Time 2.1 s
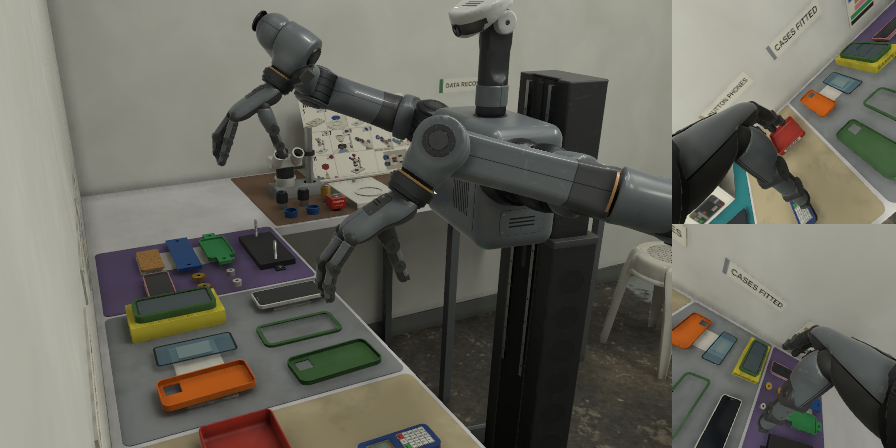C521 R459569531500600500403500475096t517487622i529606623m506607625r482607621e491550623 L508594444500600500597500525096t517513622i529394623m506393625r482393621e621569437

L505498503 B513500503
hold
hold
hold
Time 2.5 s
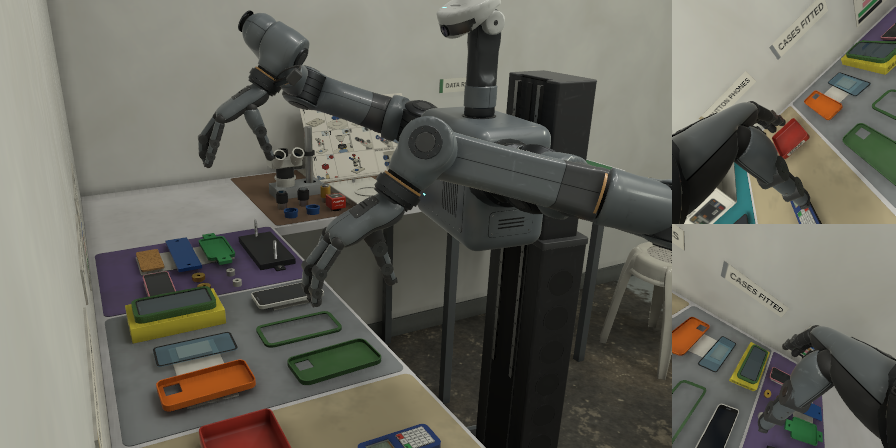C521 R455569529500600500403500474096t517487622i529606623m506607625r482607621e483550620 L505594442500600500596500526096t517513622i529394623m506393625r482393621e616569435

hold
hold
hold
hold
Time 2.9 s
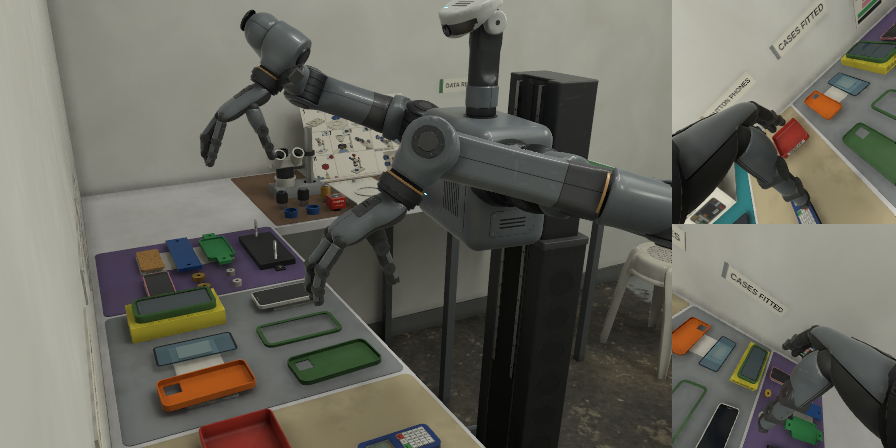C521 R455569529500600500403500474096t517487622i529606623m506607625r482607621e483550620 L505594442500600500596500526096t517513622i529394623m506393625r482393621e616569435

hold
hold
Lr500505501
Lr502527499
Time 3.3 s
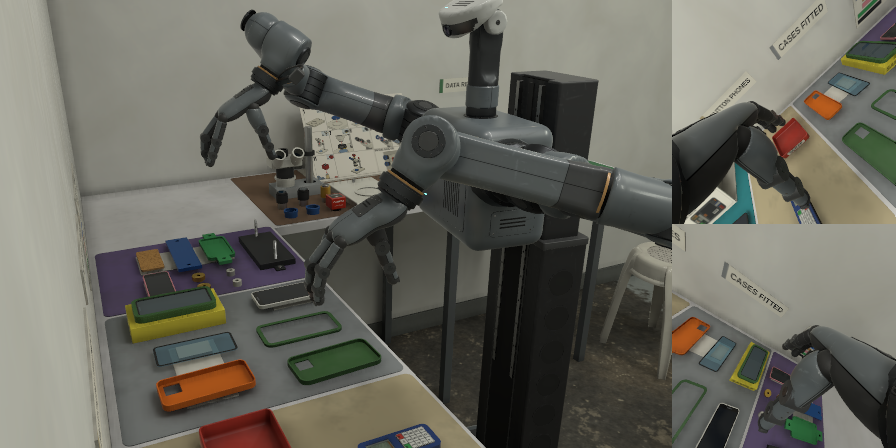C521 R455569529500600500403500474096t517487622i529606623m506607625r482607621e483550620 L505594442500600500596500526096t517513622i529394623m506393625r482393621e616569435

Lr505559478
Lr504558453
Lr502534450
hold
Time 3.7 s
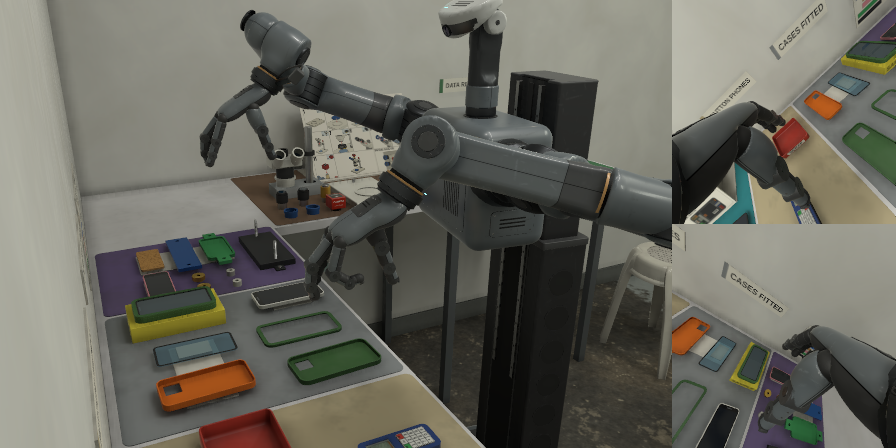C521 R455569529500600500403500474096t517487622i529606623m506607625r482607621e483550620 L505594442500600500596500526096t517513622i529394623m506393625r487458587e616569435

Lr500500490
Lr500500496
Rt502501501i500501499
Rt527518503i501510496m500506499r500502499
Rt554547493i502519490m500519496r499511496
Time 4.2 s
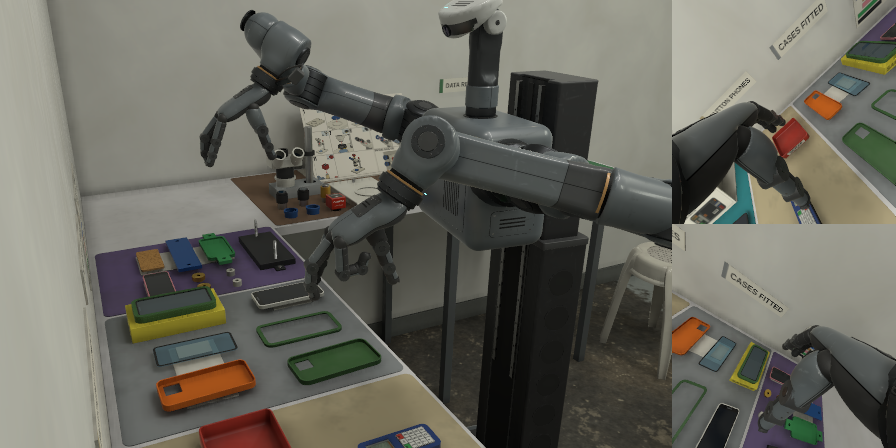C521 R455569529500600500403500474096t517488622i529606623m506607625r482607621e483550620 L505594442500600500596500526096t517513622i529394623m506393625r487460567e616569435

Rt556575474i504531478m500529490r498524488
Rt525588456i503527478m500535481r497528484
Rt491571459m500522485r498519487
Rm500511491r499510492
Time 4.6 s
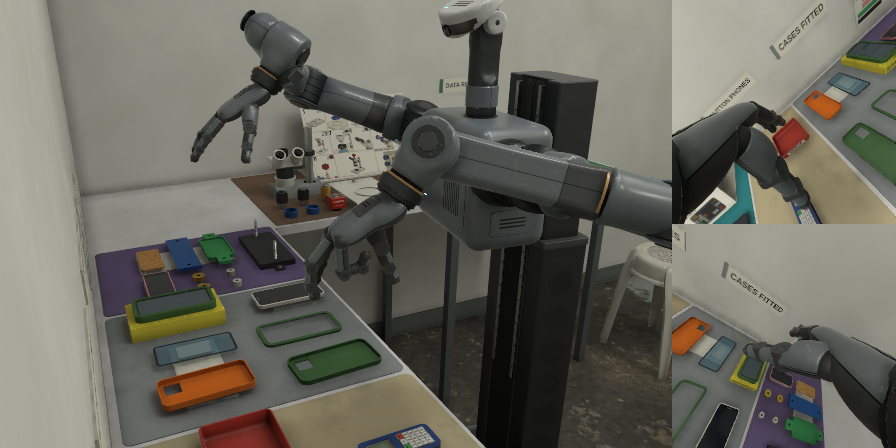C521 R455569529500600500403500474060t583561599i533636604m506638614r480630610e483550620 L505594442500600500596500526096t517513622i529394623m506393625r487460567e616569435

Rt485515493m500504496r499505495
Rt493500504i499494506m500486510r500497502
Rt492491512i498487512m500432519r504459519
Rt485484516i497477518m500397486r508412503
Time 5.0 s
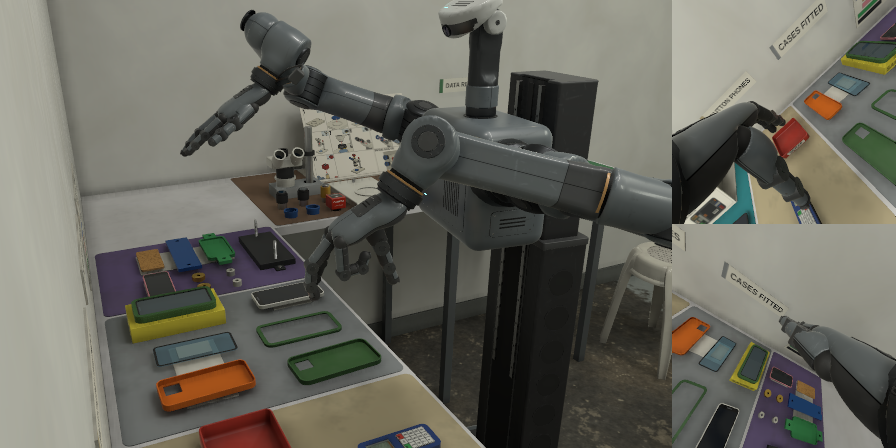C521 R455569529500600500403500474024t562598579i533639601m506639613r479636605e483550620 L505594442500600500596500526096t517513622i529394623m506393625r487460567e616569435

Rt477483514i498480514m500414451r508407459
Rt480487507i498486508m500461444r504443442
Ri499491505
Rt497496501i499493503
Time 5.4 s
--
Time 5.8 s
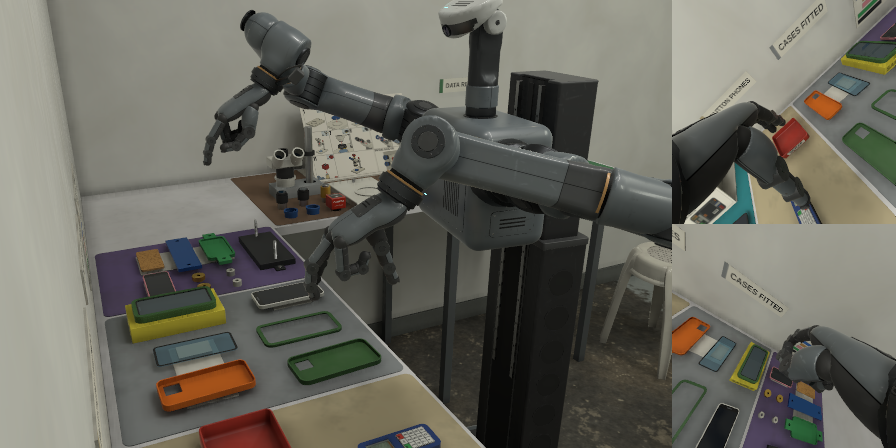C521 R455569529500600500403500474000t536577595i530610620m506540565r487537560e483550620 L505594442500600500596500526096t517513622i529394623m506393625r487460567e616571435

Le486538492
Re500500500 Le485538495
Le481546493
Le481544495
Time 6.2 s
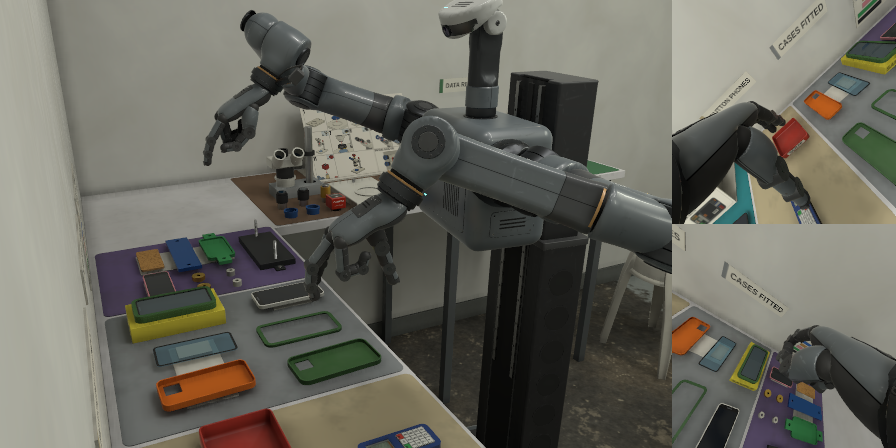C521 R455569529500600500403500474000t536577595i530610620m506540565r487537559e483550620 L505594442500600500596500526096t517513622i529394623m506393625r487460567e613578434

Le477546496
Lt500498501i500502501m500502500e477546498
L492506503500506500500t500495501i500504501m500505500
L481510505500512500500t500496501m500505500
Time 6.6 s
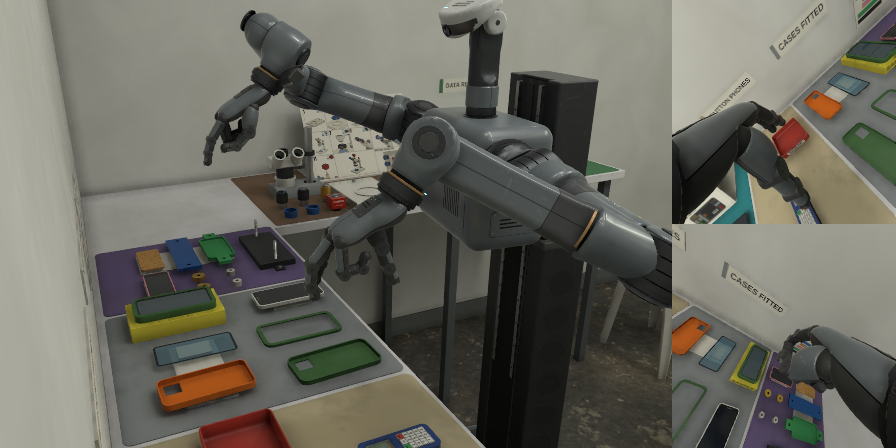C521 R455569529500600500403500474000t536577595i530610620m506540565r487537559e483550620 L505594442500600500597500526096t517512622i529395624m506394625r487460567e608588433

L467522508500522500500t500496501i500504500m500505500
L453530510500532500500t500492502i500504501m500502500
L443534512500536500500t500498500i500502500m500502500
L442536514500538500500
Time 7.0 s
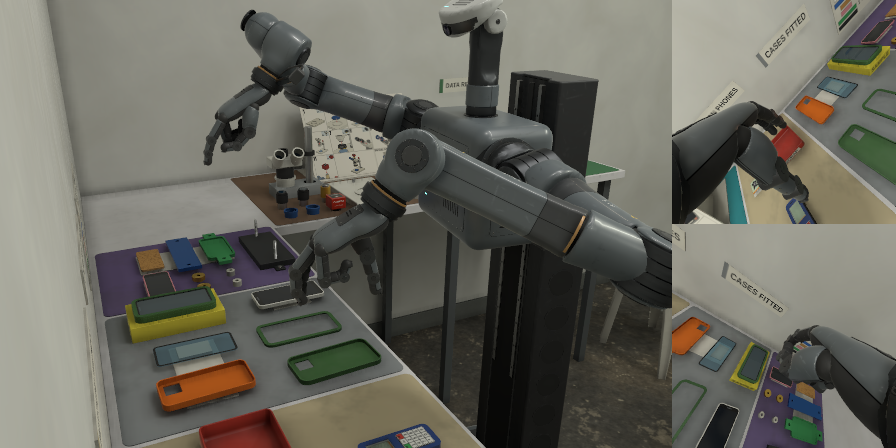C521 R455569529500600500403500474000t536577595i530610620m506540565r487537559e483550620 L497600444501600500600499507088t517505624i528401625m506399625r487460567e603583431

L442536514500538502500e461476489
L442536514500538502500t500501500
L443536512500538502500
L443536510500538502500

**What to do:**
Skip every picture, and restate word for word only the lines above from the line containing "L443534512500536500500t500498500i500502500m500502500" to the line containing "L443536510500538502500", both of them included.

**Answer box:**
L443534512500536500500t500498500i500502500m500502500
L442536514500538500500
Time 7.0 s
C521 R455569529500600500403500474000t536577595i530610620m506540565r487537559e483550620 L497600444501600500600499507088t517505624i528401625m506399625r487460567e603583431

L442536514500538502500e461476489
L442536514500538502500t500501500
L443536512500538502500
L443536510500538502500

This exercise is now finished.